The early scenes chart the anxiety of Valeria (Solian) and kind but bland Raul (Alfonso Dosal) as they hope for parenthood, including visits to a huge monument of the Virgin Mary to ask for help. Eventually their wish will be granted, but not before we see how Valeria might not be the perfect mother that she has presumably been pressurised into becoming. As her toxic family reminds her, she is lacking a maternal instinct, having once dropped her sister’s child down the stairs while babysitting; she has a rebellious punk musician past (presented in lively flashback, and featuring some terrific raucous songs) which she is now finding it hard to reconcile with a tedious middle-class future; and she has unresolved feelings for her former lover Octavia (Mayra Batalla). All that is left of the old Valeria is a guilty puff on a cigarette with one arm hanging out of the window.
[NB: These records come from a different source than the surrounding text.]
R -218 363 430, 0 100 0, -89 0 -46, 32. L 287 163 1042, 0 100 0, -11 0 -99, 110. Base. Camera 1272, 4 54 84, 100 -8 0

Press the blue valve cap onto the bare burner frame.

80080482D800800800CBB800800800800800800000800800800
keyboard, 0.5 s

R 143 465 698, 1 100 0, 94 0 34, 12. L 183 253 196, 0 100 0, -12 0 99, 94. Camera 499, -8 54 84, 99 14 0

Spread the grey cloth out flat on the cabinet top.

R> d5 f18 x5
Under the stress of all this, Valeria starts having visions of a female creature which, in the first of the film’s punchy jump scares, throws itself off the opposite balcony and breaks its legs before looking up straight into her eyes. It starts to haunt her, setting on fire the cot that Valeria has been making, amongst other things. (This creature is Garza Cervera’s update of Mexico’s Huesera myth, in which a spectre roams the desert, collecting buried bones so that it can inhabit the body of someone living and liberate them from their torment: it’s not hard to see where this is leading.)
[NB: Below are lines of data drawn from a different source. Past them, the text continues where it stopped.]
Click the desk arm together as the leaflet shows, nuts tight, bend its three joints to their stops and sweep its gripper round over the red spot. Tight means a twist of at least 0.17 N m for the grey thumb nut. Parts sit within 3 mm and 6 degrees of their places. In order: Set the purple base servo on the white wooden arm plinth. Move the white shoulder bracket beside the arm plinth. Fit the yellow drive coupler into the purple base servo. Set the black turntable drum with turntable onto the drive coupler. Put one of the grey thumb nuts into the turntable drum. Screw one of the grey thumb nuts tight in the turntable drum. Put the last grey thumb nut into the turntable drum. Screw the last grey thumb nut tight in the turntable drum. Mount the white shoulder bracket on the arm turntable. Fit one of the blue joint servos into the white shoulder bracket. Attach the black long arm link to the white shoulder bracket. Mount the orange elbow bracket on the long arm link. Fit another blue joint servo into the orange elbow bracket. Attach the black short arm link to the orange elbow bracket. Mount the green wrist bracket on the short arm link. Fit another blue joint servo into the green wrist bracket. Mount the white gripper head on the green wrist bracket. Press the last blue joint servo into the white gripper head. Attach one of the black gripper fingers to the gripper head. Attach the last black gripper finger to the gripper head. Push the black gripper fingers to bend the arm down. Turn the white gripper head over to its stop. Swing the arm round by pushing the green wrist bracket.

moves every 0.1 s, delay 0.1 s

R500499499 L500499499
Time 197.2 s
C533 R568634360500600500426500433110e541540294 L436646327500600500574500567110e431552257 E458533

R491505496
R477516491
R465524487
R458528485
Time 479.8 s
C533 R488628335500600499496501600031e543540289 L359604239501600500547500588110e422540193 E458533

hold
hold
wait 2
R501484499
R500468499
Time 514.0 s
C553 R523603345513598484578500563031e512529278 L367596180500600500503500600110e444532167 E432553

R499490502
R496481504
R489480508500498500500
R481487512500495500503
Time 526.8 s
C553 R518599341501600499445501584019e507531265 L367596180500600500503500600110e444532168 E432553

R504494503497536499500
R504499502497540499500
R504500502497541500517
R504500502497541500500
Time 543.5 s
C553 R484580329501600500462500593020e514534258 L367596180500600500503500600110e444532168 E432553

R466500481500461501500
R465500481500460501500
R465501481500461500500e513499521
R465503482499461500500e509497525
What gives much Latin American horror its force is that what some would merely dismiss as the ‘supernatural’ is experienced by the characters, who have been asked to believe in extraordinary things since childhood, as literal. This is the case for Valeria who, as Raul looks on sceptically, has to deal not only with the stresses of impending motherhood and her own past, but also with the weight of that potent hybrid of the sacred and the profane that is religion in Mexico. Solian does well, in a performance that becomes increasingly demanding as things advance and as the ever-fragile Valeria becomes increasingly isolated, to make the viewer endure all this along with her. Only during the extended final sequence does the film seem to lose its all-important grip on credibility.
Valeria is surrounded by a (perhaps too) wide range of well-played characters, most of whom seem to take great pleasure in making her feel bad, among them sister Vero (Sonia Couoh) and mother-in-law Norma (Anahi Allue). In one authentically unsettling scene — perhaps the key element in Huesera’s methodical dismantling of Mexican family values — Valeria is forced to revisit her babysitting nightmare.
Only Valeria’s kind, twinkle-eyed aunt Isabel (Mercedes Hernandez) seems to understand her plight — but unfortunately for Valeria, Isabel also believes in sorting out problems the supernatural way.
The visuals make copious use of standard horror tropes, among them spiders in unexpected places (“a spider’s house is also its prison,” someone says, one of several moments of clunkily explanatory dialogue) and unsettling nursery mobiles, whilst throwing in several extra-disturbing details for good measure, including the huge, scary eye inside Valeria that stares back at her when she first looks at her baby’s ultrasound.
The soundwork stands out, with the breaking of bones very much at the forefront; viewers who flinch at the sounds of knuckles being cracked, as Valeria is prone to do under stress, will reach the end of Huesera in tatters.